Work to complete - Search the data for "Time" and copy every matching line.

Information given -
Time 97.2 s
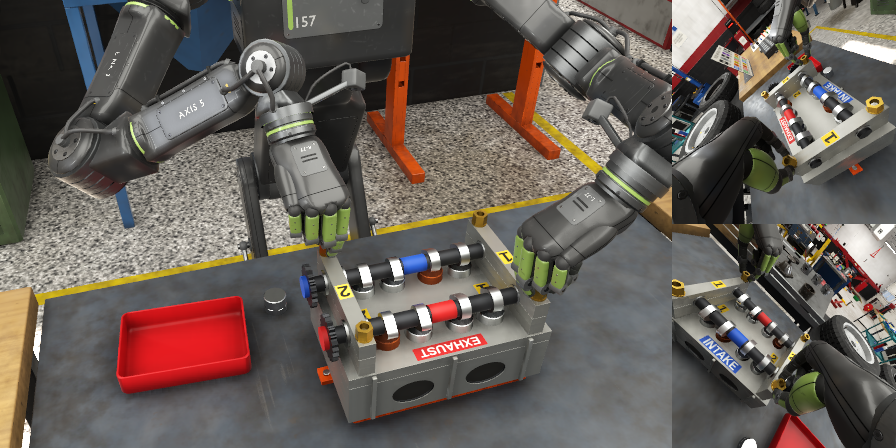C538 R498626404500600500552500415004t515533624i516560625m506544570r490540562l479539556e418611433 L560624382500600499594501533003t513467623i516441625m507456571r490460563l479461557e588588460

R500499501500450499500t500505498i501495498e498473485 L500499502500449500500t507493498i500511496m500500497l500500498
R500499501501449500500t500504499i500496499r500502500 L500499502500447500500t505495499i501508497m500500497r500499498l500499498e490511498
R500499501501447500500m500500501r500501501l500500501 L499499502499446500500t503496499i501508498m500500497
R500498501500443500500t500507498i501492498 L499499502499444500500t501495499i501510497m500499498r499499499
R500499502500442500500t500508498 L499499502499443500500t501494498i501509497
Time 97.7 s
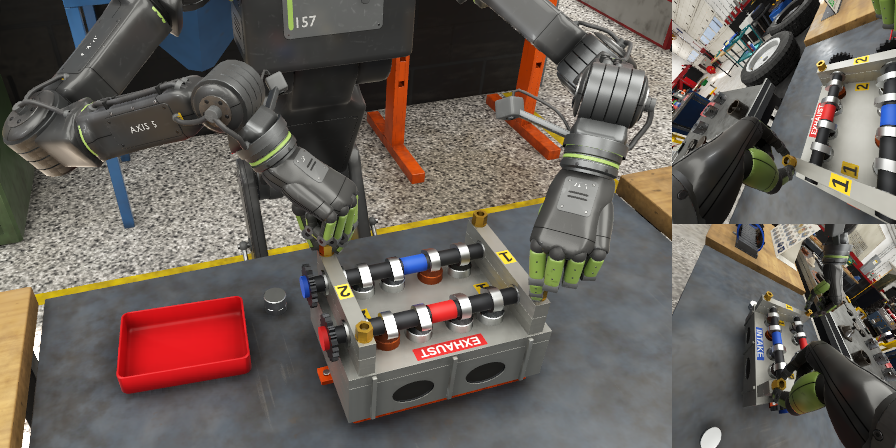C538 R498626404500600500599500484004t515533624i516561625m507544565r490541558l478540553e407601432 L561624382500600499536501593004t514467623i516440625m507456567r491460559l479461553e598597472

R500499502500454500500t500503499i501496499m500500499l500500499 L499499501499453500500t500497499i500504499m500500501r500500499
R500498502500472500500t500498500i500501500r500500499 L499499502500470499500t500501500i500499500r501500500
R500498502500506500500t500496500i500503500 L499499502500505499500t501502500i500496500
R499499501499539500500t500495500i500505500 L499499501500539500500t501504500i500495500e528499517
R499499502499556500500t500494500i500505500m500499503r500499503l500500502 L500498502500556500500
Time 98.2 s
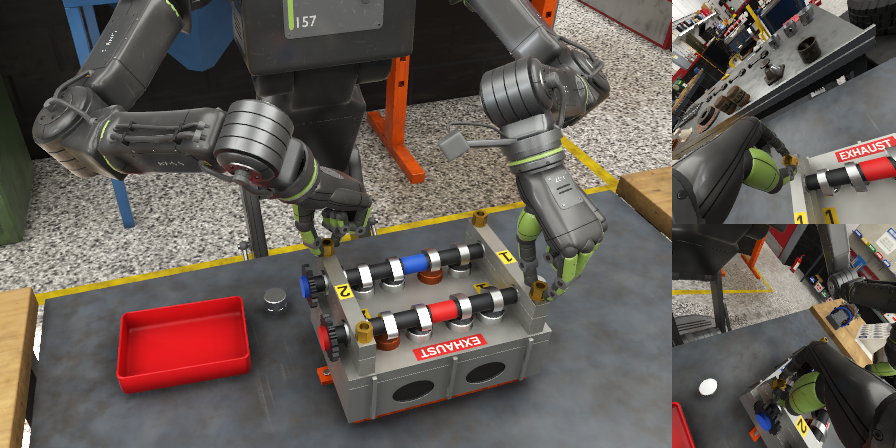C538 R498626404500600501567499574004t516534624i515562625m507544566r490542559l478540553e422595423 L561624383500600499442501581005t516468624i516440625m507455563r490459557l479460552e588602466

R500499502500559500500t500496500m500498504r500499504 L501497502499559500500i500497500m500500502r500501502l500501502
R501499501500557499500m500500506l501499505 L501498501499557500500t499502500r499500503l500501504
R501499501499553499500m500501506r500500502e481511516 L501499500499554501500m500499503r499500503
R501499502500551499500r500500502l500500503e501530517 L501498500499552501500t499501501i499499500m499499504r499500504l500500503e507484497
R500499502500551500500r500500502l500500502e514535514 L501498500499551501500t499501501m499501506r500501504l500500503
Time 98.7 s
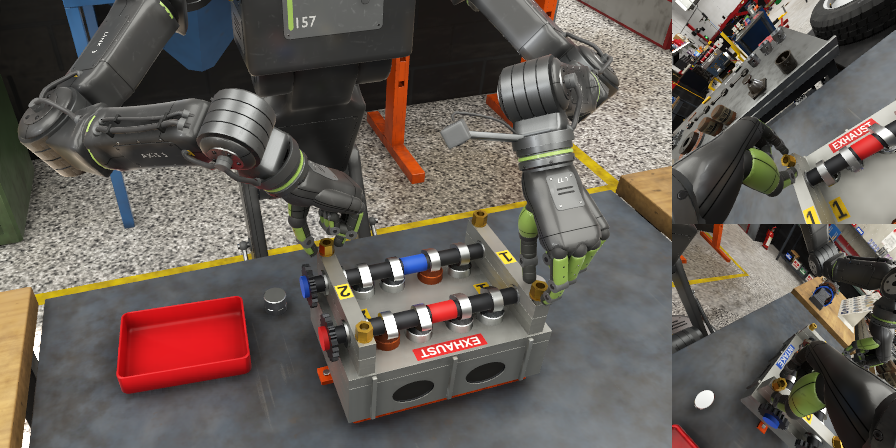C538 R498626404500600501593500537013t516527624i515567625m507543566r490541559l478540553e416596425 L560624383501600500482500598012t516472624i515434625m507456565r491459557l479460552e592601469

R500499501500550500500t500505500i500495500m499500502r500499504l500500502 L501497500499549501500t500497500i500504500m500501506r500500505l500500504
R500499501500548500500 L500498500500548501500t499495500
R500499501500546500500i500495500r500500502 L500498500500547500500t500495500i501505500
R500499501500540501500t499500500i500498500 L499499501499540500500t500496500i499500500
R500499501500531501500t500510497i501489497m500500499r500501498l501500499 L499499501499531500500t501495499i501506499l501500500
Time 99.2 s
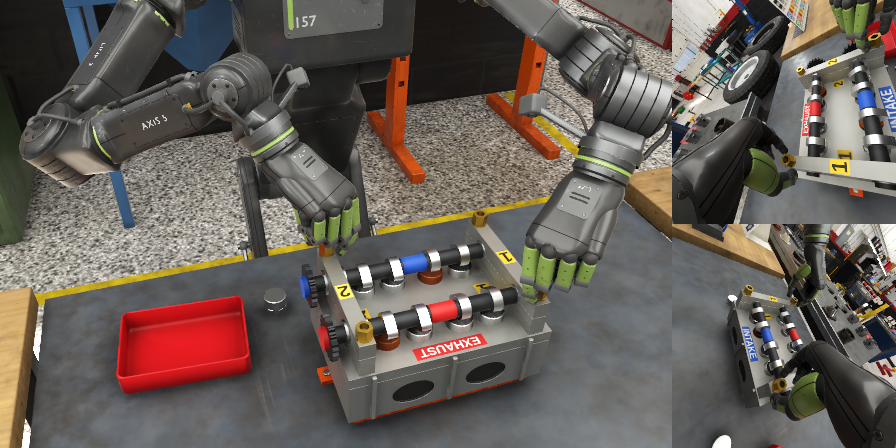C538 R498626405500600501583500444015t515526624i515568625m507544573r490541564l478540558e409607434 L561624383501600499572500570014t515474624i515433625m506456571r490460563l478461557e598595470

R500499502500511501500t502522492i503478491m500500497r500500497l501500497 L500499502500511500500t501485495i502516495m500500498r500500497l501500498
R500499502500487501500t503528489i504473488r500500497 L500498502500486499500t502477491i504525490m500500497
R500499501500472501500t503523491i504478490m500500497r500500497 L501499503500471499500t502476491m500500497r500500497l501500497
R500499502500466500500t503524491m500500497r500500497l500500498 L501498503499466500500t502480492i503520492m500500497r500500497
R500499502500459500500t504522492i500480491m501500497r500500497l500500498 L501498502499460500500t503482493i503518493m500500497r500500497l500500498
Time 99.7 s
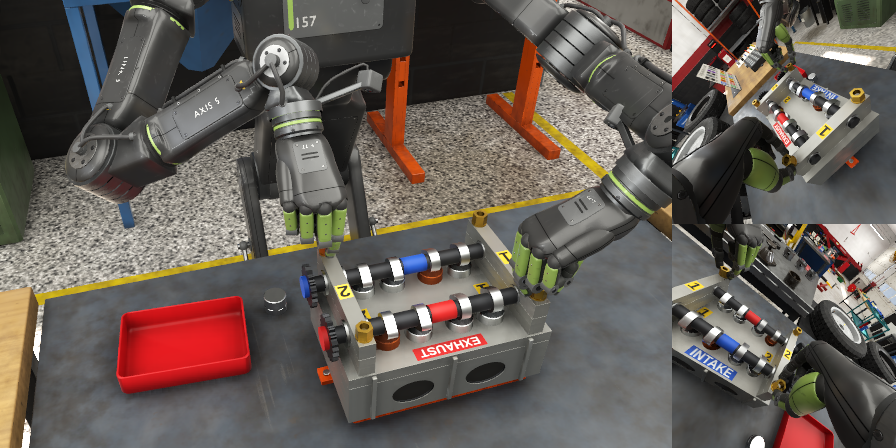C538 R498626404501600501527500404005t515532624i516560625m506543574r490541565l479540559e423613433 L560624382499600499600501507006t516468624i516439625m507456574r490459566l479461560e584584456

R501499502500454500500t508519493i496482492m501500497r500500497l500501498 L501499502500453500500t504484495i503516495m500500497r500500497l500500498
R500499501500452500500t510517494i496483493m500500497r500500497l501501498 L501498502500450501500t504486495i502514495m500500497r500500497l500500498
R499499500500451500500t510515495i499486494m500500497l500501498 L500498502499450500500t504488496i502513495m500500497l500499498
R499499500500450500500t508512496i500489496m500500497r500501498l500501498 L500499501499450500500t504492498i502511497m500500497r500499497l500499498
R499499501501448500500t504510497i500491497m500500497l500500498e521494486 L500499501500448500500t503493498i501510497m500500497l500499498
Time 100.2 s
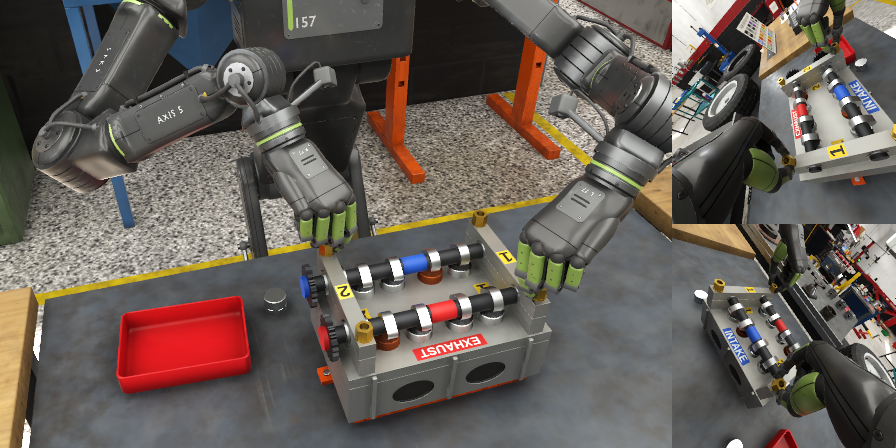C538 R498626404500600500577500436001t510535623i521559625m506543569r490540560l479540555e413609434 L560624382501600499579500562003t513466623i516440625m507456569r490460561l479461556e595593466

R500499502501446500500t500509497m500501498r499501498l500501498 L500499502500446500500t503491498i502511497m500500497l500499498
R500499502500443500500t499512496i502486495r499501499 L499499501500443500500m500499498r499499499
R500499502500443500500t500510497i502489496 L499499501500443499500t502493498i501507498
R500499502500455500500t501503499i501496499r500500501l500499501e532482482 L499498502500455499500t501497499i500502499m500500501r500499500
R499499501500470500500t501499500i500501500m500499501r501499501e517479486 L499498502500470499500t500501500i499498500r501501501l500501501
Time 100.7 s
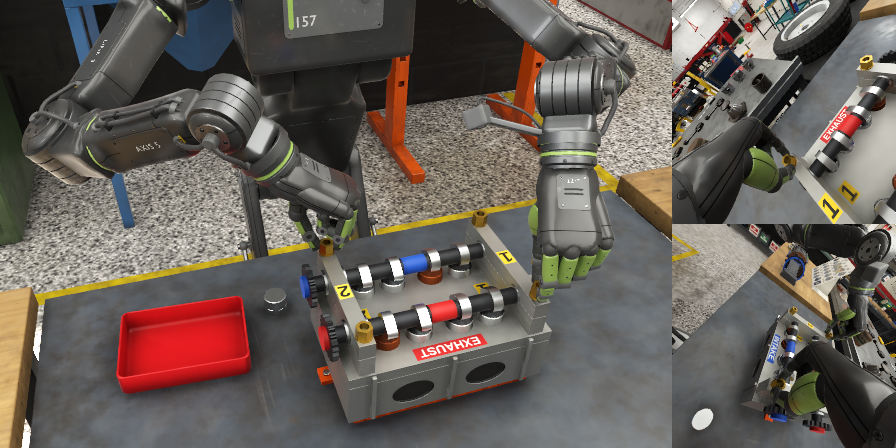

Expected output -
Time 97.2 s
Time 97.7 s
Time 98.2 s
Time 98.7 s
Time 99.2 s
Time 99.7 s
Time 100.2 s
Time 100.7 s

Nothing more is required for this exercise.